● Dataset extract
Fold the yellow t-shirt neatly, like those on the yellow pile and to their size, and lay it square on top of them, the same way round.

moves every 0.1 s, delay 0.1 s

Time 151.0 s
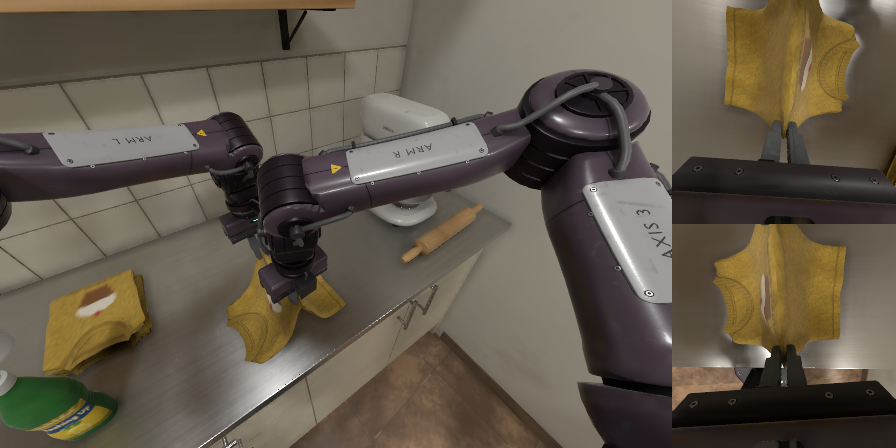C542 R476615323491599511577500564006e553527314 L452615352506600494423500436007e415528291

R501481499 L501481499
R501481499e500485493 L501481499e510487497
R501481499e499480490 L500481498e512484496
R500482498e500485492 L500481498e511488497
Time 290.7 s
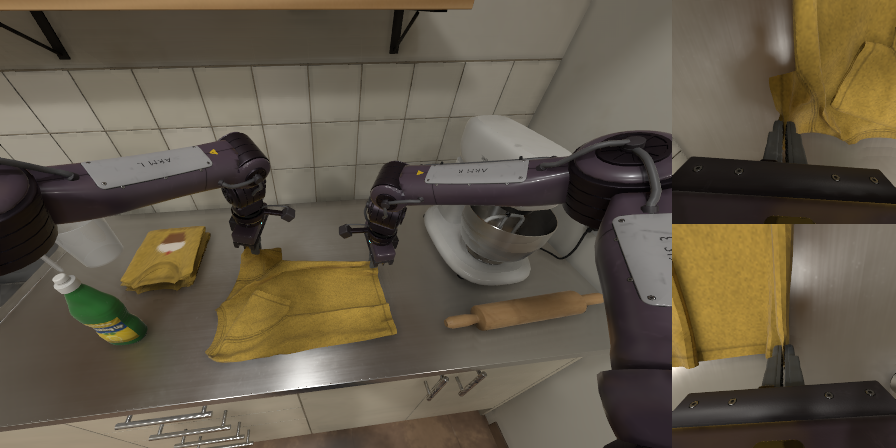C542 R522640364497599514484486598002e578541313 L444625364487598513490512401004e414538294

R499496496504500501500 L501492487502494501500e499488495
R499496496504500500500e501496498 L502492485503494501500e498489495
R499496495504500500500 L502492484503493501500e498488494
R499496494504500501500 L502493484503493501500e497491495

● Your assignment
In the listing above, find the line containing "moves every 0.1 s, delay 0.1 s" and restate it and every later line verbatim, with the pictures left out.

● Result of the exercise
moves every 0.1 s, delay 0.1 s

Time 151.0 s
C542 R476615323491599511577500564006e553527314 L452615352506600494423500436007e415528291

R501481499 L501481499
R501481499e500485493 L501481499e510487497
R501481499e499480490 L500481498e512484496
R500482498e500485492 L500481498e511488497
Time 290.7 s
C542 R522640364497599514484486598002e578541313 L444625364487598513490512401004e414538294

R499496496504500501500 L501492487502494501500e499488495
R499496496504500500500e501496498 L502492485503494501500e498489495
R499496495504500500500 L502492484503493501500e498488494
R499496494504500501500 L502493484503493501500e497491495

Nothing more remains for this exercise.